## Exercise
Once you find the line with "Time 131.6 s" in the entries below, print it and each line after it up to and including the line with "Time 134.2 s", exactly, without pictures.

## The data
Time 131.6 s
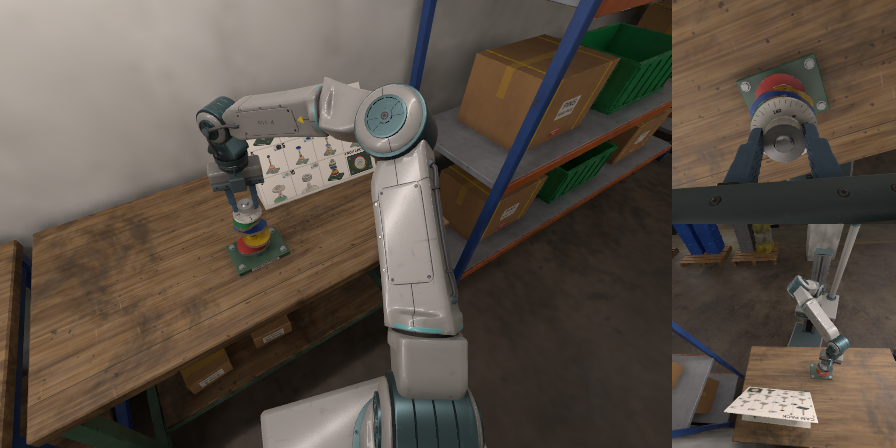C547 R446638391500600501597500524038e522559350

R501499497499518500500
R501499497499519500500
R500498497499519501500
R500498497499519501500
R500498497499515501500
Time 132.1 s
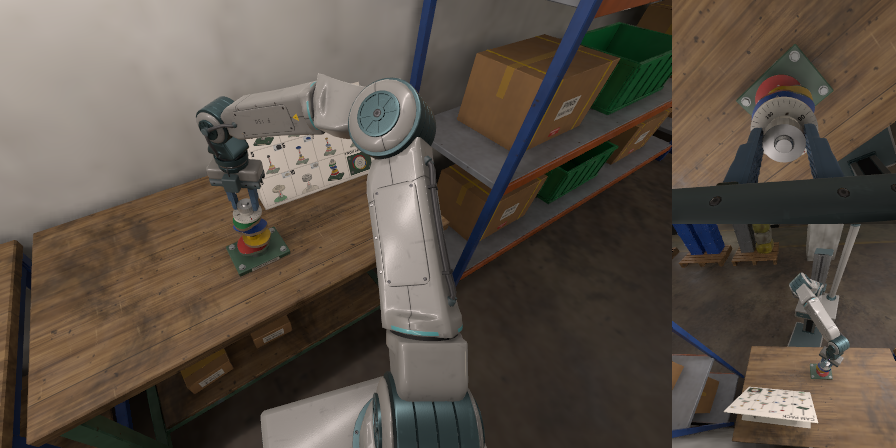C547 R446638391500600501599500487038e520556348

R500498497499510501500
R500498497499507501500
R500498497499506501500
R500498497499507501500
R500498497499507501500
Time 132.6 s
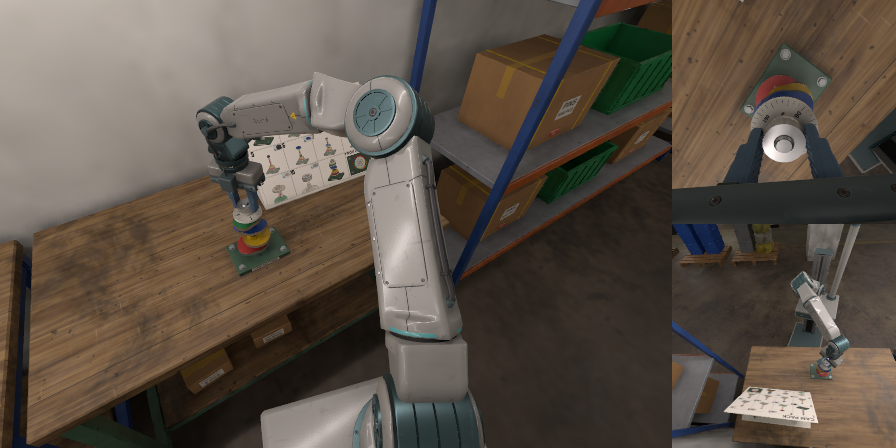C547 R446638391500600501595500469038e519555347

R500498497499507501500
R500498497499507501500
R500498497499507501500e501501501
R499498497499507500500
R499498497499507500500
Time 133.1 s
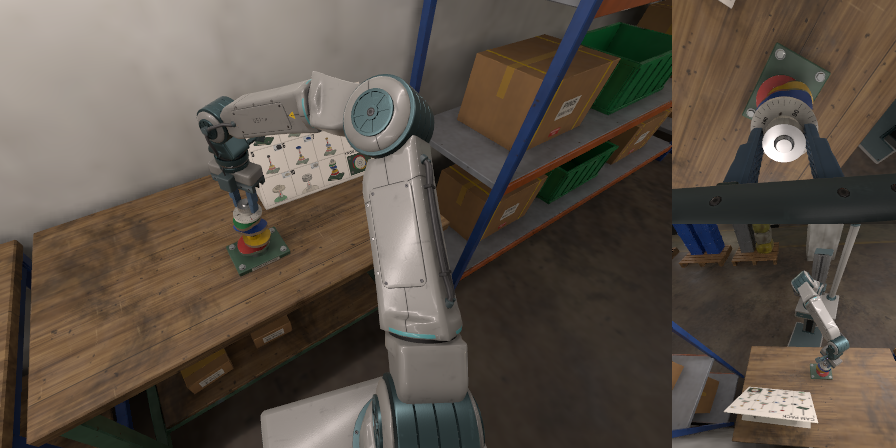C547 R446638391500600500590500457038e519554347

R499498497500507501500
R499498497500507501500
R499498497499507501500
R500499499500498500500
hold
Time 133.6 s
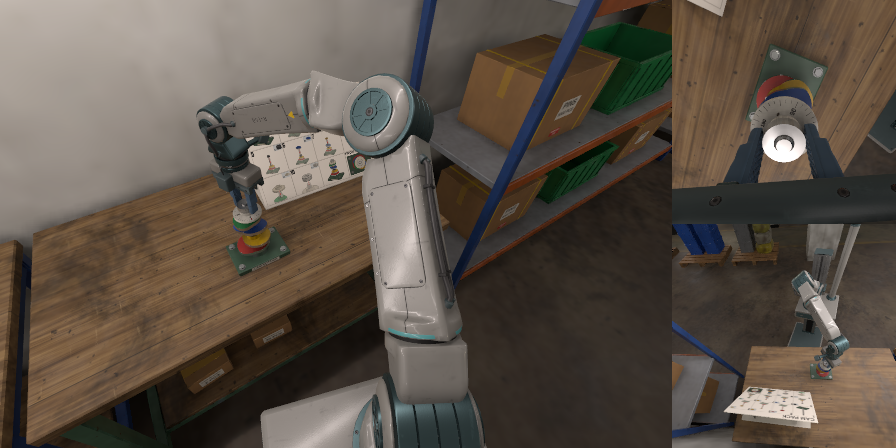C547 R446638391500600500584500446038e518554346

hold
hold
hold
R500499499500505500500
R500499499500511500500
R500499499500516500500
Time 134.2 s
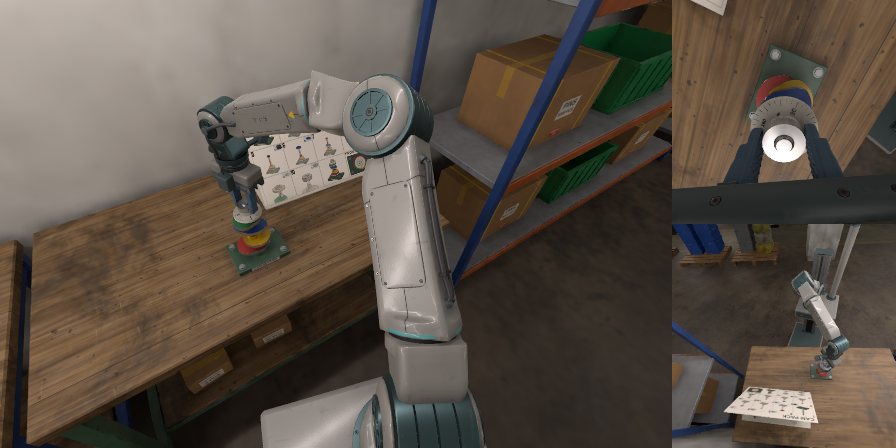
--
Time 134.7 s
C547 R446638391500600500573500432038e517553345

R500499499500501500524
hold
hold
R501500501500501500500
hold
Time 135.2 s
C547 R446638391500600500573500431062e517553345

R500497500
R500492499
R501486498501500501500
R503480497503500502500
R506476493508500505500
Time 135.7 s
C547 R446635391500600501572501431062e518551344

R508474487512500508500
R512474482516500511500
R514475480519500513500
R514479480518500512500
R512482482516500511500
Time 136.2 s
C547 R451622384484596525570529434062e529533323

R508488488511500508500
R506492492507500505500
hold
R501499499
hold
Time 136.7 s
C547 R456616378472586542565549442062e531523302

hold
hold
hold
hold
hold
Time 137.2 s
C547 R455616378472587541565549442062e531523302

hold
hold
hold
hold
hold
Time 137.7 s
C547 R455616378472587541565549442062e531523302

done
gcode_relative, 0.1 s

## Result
Time 131.6 s
C547 R446638391500600501597500524038e522559350

R501499497499518500500
R501499497499519500500
R500498497499519501500
R500498497499519501500
R500498497499515501500
Time 132.1 s
C547 R446638391500600501599500487038e520556348

R500498497499510501500
R500498497499507501500
R500498497499506501500
R500498497499507501500
R500498497499507501500
Time 132.6 s
C547 R446638391500600501595500469038e519555347

R500498497499507501500
R500498497499507501500
R500498497499507501500e501501501
R499498497499507500500
R499498497499507500500
Time 133.1 s
C547 R446638391500600500590500457038e519554347

R499498497500507501500
R499498497500507501500
R499498497499507501500
R500499499500498500500
hold
Time 133.6 s
C547 R446638391500600500584500446038e518554346

hold
hold
hold
R500499499500505500500
R500499499500511500500
R500499499500516500500
Time 134.2 s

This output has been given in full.